Astronaut Suni Williams will tell Sonoma about her NASA career, space travel and her next destination
The recent 50th anniversary of the moon landing rekindled broad interest in space travel, and having Rusty Schweickart – a Sonoma resident and Apollo astronaut – serve as the Fourth of July parade’s grand marshal brought it home locally.
Extra: See the ISS tour from Suni Williams in video below...
Eyes turned skyward again for lunar eclipses, meteor showers and other astral phenomenon, as if being earthbound was simply too limiting in this day and age.
The Sonoma Speakers Series next week will host perhaps their most unusual guest: a woman who embraces several job descriptions – from scientist to athlete to astronaut – Sunita Williams.
Sally Ride wasn’t the first female astronaut, though she was the first American woman to journey into space, in 1983. But it was 20 years earlier that the Soviet Union launched Valentina Tershkova into space, on June 16, 1963 – she orbited the earth 48 times and is still the only woman to have made a solo space mission. (Her accomplishment renders pale John Glenn’s paltry three orbits the year before.)
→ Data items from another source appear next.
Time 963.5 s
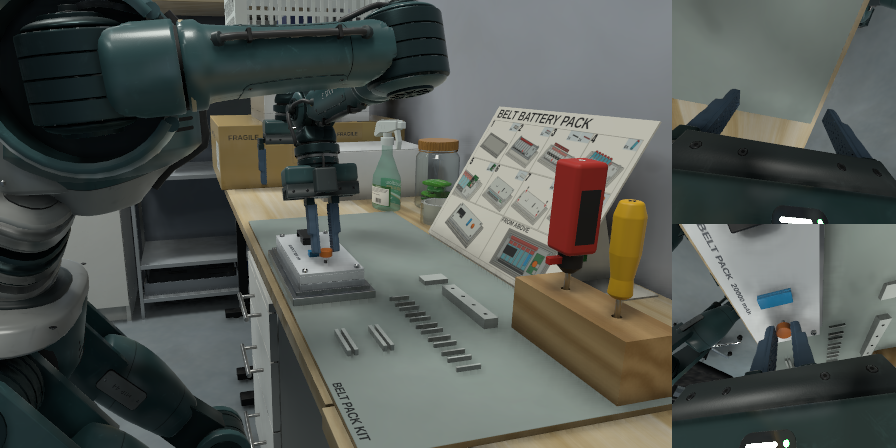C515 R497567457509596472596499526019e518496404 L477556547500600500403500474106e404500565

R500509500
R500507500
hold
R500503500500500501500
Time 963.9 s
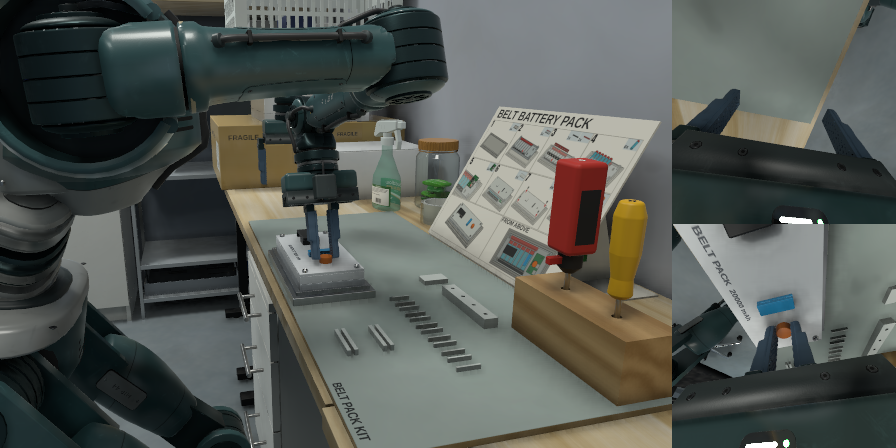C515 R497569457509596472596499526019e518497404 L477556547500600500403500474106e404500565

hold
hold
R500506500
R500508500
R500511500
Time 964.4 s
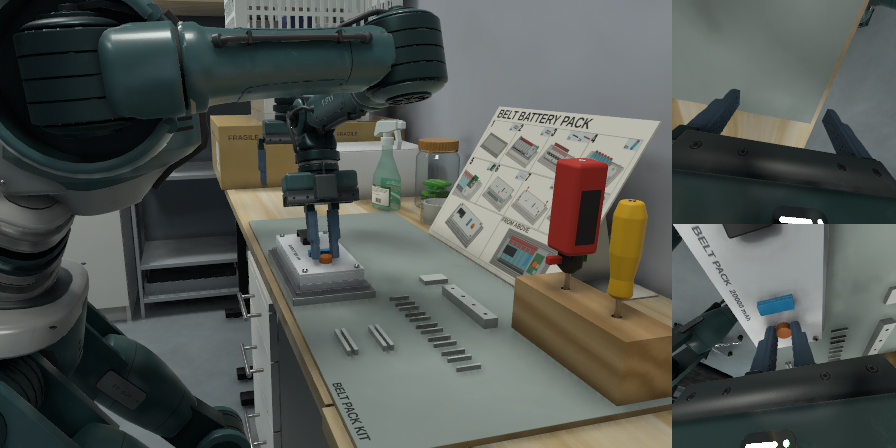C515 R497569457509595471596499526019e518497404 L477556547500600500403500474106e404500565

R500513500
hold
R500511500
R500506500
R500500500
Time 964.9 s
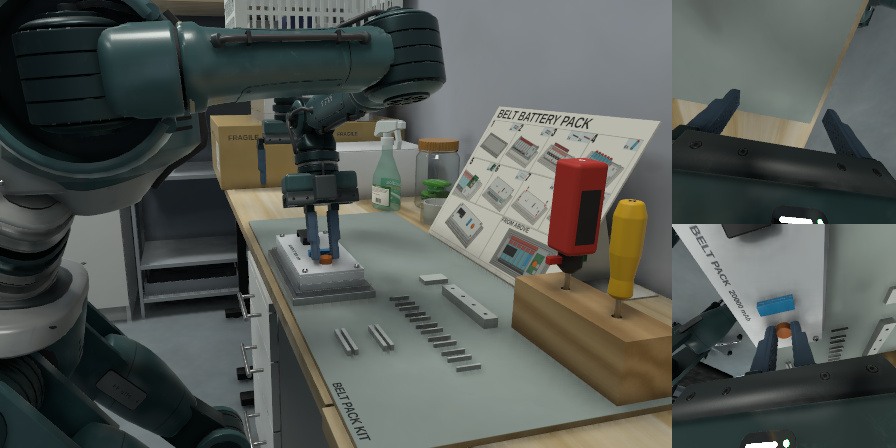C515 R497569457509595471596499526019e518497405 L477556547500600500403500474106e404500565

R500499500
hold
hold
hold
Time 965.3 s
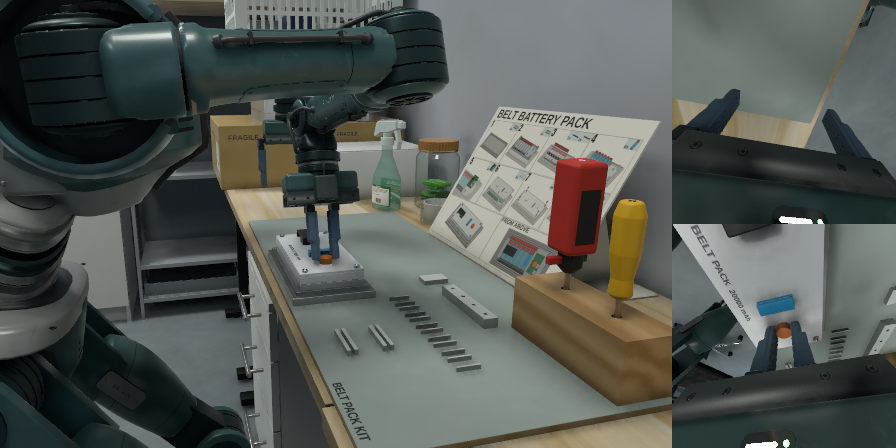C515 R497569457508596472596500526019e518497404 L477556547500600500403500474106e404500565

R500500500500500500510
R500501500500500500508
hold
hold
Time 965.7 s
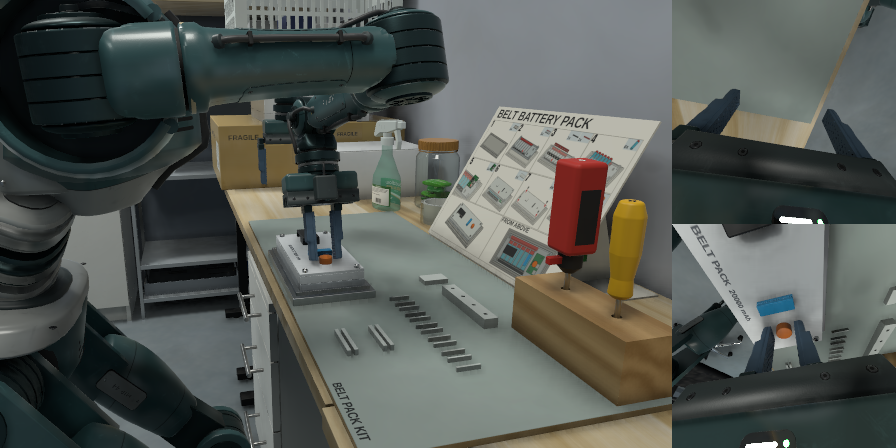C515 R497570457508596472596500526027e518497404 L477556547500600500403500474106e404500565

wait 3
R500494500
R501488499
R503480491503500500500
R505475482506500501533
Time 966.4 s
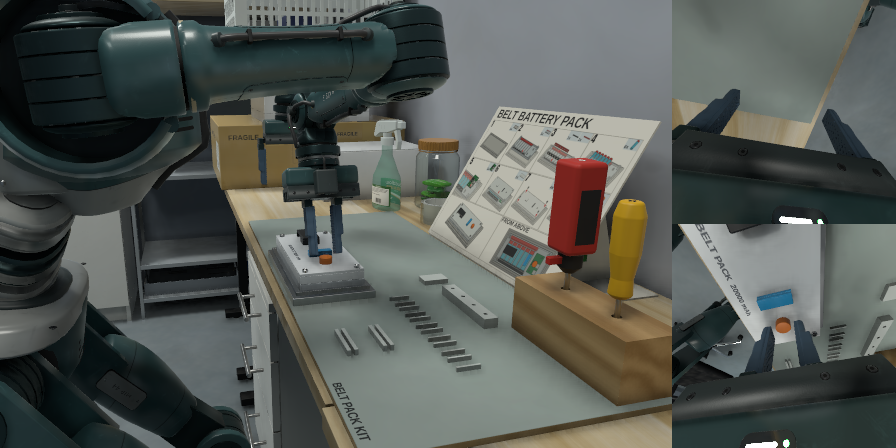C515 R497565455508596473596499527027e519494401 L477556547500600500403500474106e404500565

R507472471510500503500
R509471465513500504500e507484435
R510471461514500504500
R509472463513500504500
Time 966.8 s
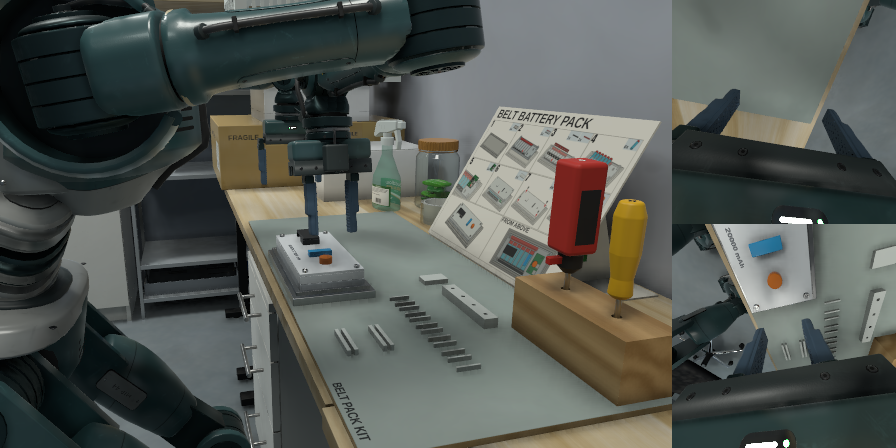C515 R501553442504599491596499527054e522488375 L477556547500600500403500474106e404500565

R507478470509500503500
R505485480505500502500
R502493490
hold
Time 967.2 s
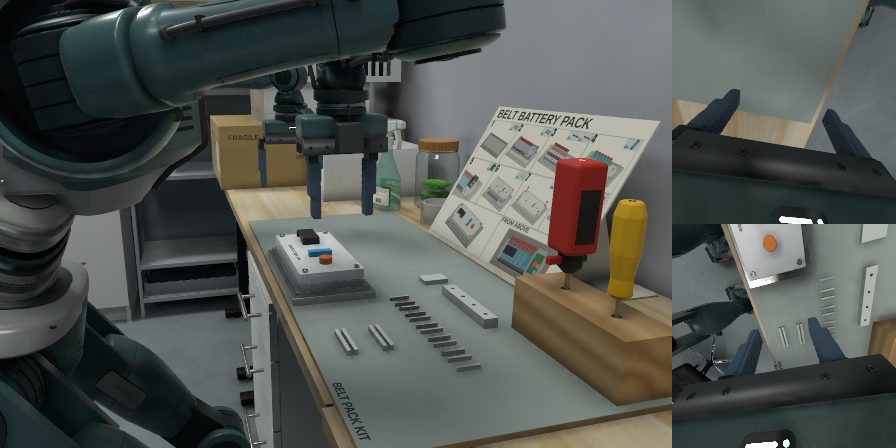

If Ride was the first American, she was far from the last – her immediate successor in space, astronaut Judith Resnik, was killed in the Challenger disaster of Jan. 28, 1986, though she had orbited before. But literally dozens of women followed in their wake over the following decades until, in December of 2006, Sunita Williams became the 45th woman to venture above the atmosphere, making the journey to the International Space Station aboard the Space Shuttle Discovery.
Williams will come to Sonoma on Monday, Aug. 19, to celebrate the anniversary of the lunar landing as well as women’s role in the space program. The presentation will take place at the Hanna Boys Center auditorium, where Williams will be introduced by Schweickart and interviewed on stage by Sonoma resident Bill Angeloni.
“The first time I remember hearing her name was when she set the new record for sit-ups at Annapolis during our first summer there,” said Angeloni. She did 120 in two minutes. I should have known then that her tenacity would take her far.”
Like Williams, Angeloni attended the U.S. Naval Academy at a time when the space program was in full flower: the missions to the moon had ended years earlier, but the Space Shuttle was making regular flights to the first orbital station, Spacelab, and in 1983 – when Williams was starting her career at Annapolis – Sally Ride took her historic flight.
“There were a few of us that were dreaming of becoming an astronaut — I wanted to do that since eighth grade at Altimira,” said Angeloni, described by the Speaker Series as a “serial entrepreneur.” He recalls that Williams wanted to fly, but teases that how she decided to become an astronaut will be discussed at the Aug. 19 event.
“I really want the students to understand her road to becoming an astronaut, that it was not a straight path, and she had to overcome several obstacles along the way,” said Angeloni.
Williams, now 53, ticks all the boxes on the astronaut’s checklist: a graduate of the U.S. Naval Academy at Annapolis in physical science and the Florida Institute of Technology in engineering, she became a naval aviator in 1989 and served overseas in Operation Desert Shield and other operations. Her interest in aviation grew and she went to the Navy’s test pilot school, testing in an array of advanced helicopters.